There is a good deal of evidence about the mare having been clipped by the defender after she came into his hands upon the 29th of December 1883, but it does not appear to me that the cold which subsequently showed itself can be attributed to this clipping, or that she was in any way the worse of it. One circumstance, however, is quite clear, and that is, that she began to cough upon the evening of the Saturday on which she was removed to the pursuer's stables, and that she continued to cough down to the date of her death upon the 17th January.

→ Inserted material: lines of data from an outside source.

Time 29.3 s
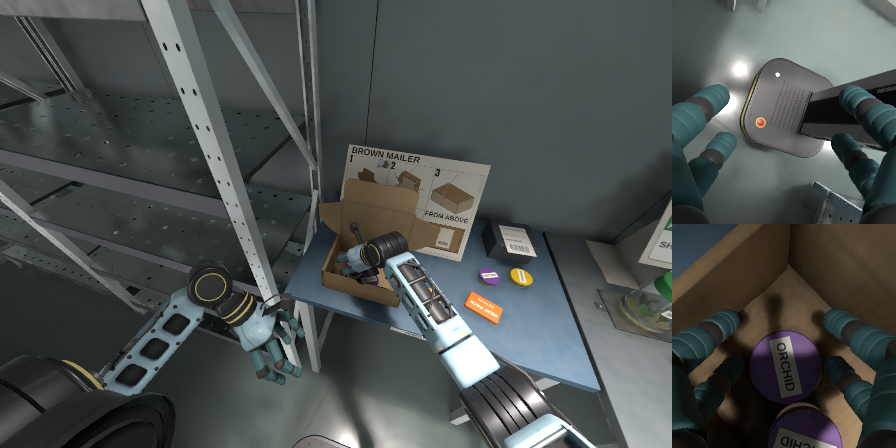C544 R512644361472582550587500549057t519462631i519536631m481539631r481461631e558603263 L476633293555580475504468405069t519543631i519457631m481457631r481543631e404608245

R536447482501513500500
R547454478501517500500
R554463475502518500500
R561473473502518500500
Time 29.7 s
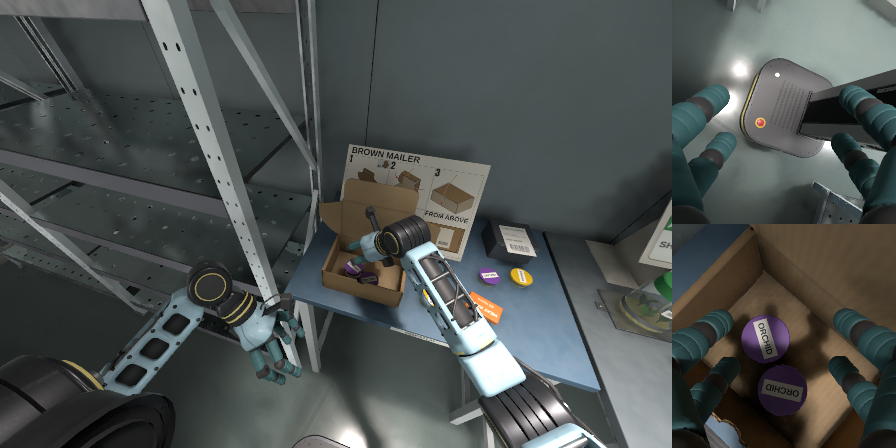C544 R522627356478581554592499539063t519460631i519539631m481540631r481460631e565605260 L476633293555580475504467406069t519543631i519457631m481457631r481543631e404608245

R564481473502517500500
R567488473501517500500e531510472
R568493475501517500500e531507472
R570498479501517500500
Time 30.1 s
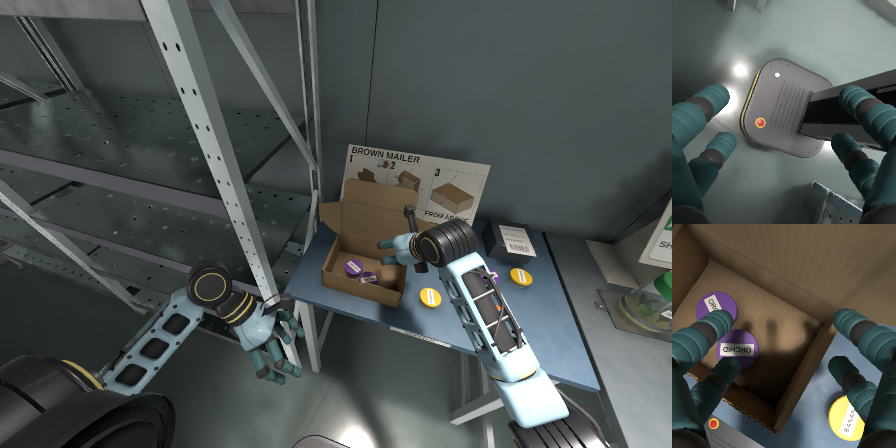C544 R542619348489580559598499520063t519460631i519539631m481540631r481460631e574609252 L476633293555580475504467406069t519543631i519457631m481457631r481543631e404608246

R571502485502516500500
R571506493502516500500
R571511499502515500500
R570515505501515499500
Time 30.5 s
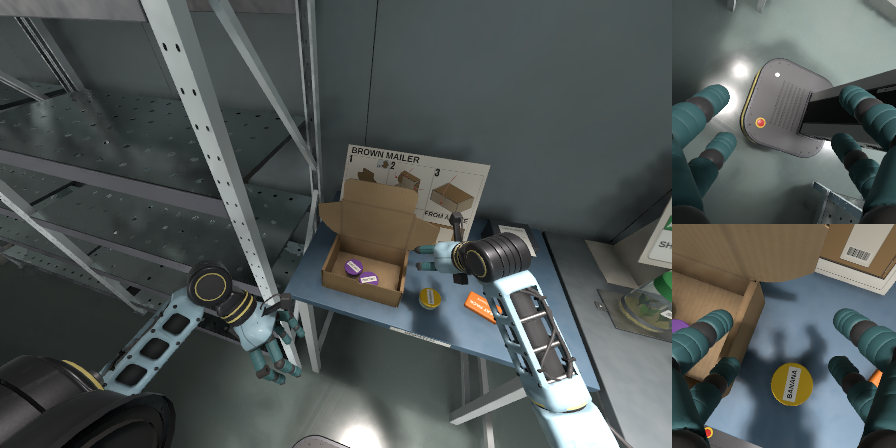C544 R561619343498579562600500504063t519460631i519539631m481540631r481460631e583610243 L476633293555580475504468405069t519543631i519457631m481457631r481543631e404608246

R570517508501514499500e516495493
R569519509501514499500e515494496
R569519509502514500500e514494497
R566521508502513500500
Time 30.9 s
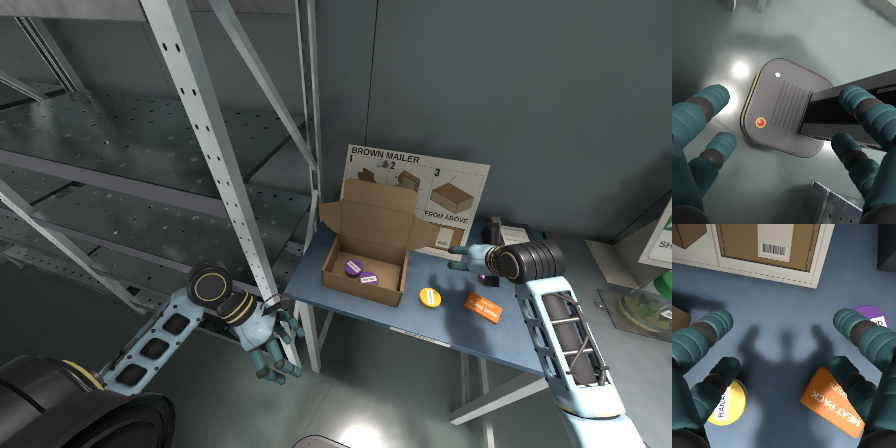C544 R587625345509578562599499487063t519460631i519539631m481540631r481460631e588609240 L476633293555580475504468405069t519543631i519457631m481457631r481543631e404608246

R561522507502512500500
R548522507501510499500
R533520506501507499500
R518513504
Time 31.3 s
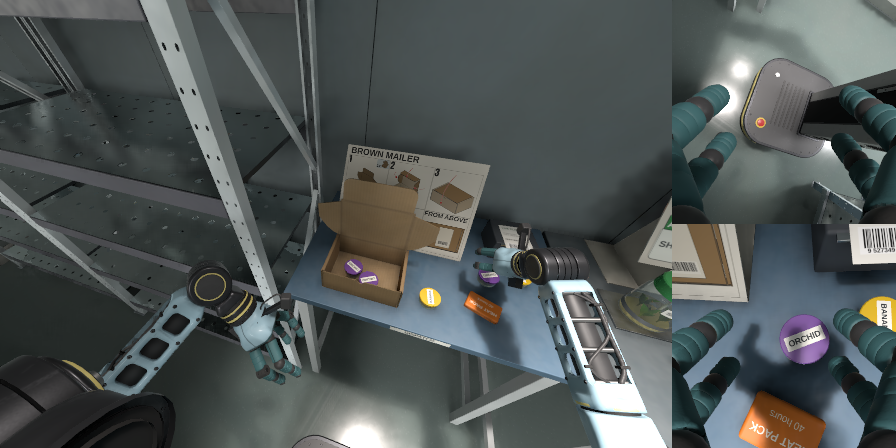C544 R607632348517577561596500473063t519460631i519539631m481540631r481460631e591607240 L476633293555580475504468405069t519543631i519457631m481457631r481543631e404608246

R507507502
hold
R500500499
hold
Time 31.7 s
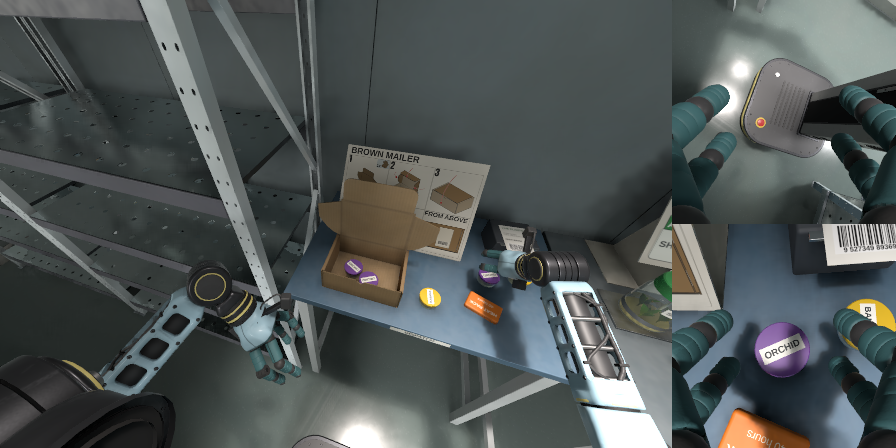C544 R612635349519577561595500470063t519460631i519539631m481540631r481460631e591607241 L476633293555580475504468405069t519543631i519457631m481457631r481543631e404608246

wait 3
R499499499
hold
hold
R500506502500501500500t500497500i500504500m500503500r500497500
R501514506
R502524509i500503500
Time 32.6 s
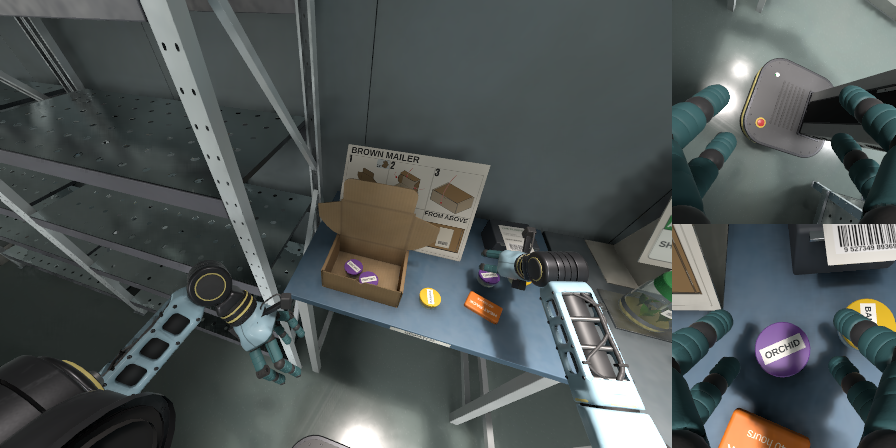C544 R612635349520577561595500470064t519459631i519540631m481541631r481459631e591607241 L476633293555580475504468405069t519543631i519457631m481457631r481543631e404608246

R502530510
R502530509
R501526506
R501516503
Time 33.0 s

Now, a mere cough is not, according to the authorities, unsoundness, yet a cough may entitle a purchaser to return a horse if it should render the animal unfit for use. There are numerous authorities cited by Youatt in his treatise on “The Horse” in support of the doctrine that a purchaser would in such circumstances be entitled to return the horse, or to put it into neutral custody.

It could not be said that during the time this mare was in the pursuer's stables she was fit for use, and the defender could not reasonably have refused to take her back had she been returned to him. That was not the course which the pursuer followed; he continued to treat her himself, and it was not until shortly before the death that a veterinary surgeon was called in; and accordingly the question comes to be, whether in these circumstances he can now recover the price of the mare from the defender?

But not only did the pursuer not return the mare to the defender when he found her suffering from cold and unfit for work, but he proceeded to deal with her as his own property, and had her tail docked by his servant Young. Looking to the condition in which, according to the pursuer, the mare was at this time, his treatment of her in docking her tail was rash, I might almost say foolish. He, no doubt, tries to make out that docking is a simple matter, but one of his own witnesses, Brock, the veterinary surgeon, says that occasionally lockjaw sets in after the operation, and Pollock, one of the witnesses for the defender, considered the docking most injudicious, looking to the condition of the animal at the time.

Upon the whole matter, and looking to the actings of the pursuer, I think that the Sheriffs have taken the proper view of this case, and that the pursuer is not entitled to recover the price of the mare from the defender.

I am therefore for affirming the interlocutor appealed against.

The Lord President, Lord Mure, and Lord Adam concurred.

The Court found that the pursuer had failed to prove any breach of warranty, therefore refused the appeal.

Counsel:

Counsel for Pursuer— Guthrie Smith— Lang. Agents— John Gill, S.S.C.

Counsel for Defender— Mackintosh— Murray. Agent— J. Stewart Gellatly, S.S.C.